Beijing’s ramped-up stimulus package deal has additional fueled corporations’ curiosity in elevating capital within the offshore metropolis and lured again some international capital funds, consultants mentioned.
IPOs alone, Hong Kong is ready to rank fourth globally by way of funds raised this 12 months, based on KPMG, trailing India and the U.S. inventory exchanges.
“There are plenty of pent-up demand for capital elevating” since 2022, when the town’s financial system sought to shake off a pandemic-induced slowdown, Andy Maynard, managing director and head of equities at China Renaissance mentioned in an electronic mail.
Regardless of some “indicators of life,” Maynard cautioned that solely when “we see continued enchancment within the onshore financial system and geopolitical tensions proceed to melt” can one count on an extra pickup in Hong Kong’s IPO actions.
‘Indicators of life’
For years, itemizing exercise within the Asian monetary hub had declined as geopolitical tensions and better rates of interest globally dampened buyers urge for food to purchase into Hong Kong and Chinese language fairness capital market offers.
China’s financial downturn and a cussed housing market disaster additionally raised worries amongst issuers and buyers when it got here to corporations valuations.
Investor sentiment has improved this 12 months, particularly towards sectors which might profit from the coverage help, comparable to consumption-related companies, mentioned Qing Wang, chairman and chief strategist at Shanghai Chongyang Funding Administration.
Midea Group, which sells air conditioners, washing machines, elevators and different shopper merchandise, in September clinched the town’s largest itemizing since early 2021. Its shares listed in Hong Kong have jumped over 36% from its supply value, as buyers stay hopeful of its place to learn from Beijing’s “trade-in program,” aimed toward encouraging customers and companies to improve current home equipment and tools.
There have been 90 IPO functions pending itemizing or beneath processing as of Nov. 29 based on the change’s web site.
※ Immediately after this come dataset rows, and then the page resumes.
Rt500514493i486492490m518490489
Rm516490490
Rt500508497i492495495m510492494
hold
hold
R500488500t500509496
Whereas the town might even see a extra energetic IPO pipeline in 2025, it’s prone to be a “gradual restoration” quite than a “V-shaped” one, mentioned John Lee, vice chairman and co-head of Asia nation protection at UBS international banking Asia.
To date this 12 months, mainland buyers have purchased $96.4 billion value of Hong Kong shares, surpassing final 12 months’s whole of $42 billion and heading in the direction of the largest 12 months since a $87 billion shopping for spree in 2020, based on information from Goldman Sachs.
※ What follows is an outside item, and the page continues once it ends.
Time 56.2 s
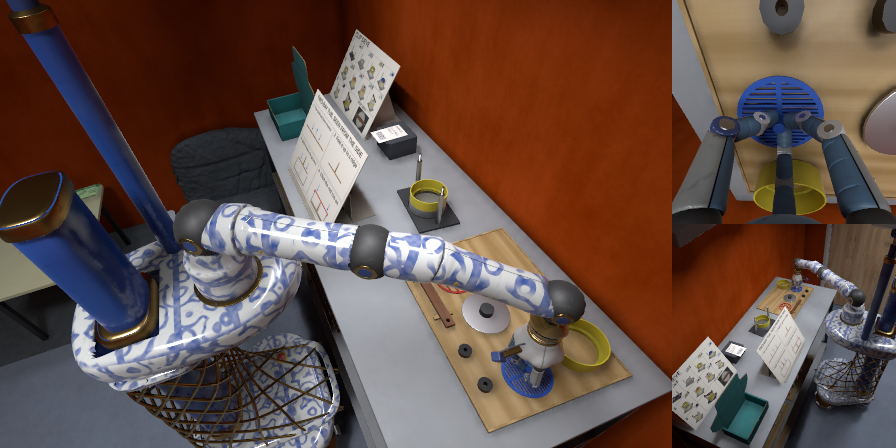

“There’s additionally a return of international long-only [funds] to China [and] Hong Kong equities, although the tempo is gradual,” mentioned Perris Lee, head of APAC fairness capital market at Ion Analytics.
‘Not a Santa rally’
Not all new listed shares have traded properly. Chinese language autonomous driving agency Horizon Robotics and bottled water maker China Sources Beverage —the 2 largest IPO offers within the metropolis this 12 months — noticed their shares decline by 12% and 11%, respectively, as of Wednesday from supply value ranges.
Traders must see “concrete proof of stimulus coverage effectiveness”, Shanghai Chongyang’s Wang mentioned. He expects some enchancment in sentiment early into the second quarter subsequent 12 months when the general public corporations begin releasing earnings.
The benchmark Cling Seng Index is heading for its first annual achieve after 4 straight years of declines, surging over 16% to this point this 12 months.
Cling Seng Index
That mentioned, the rally, fueled by Beijing’s huge stimulus package deal in late September has misplaced a few of its momentum.
Wanting forward, China Renaissance’s Maynard mentioned that whereas the Hong Kong inventory market could have turned the nook, he didn’t see “any prospect of a Santa rally.” The market remained “trapped and range-bound” as Beijing’s stimulus bulletins since September have underwhelmed.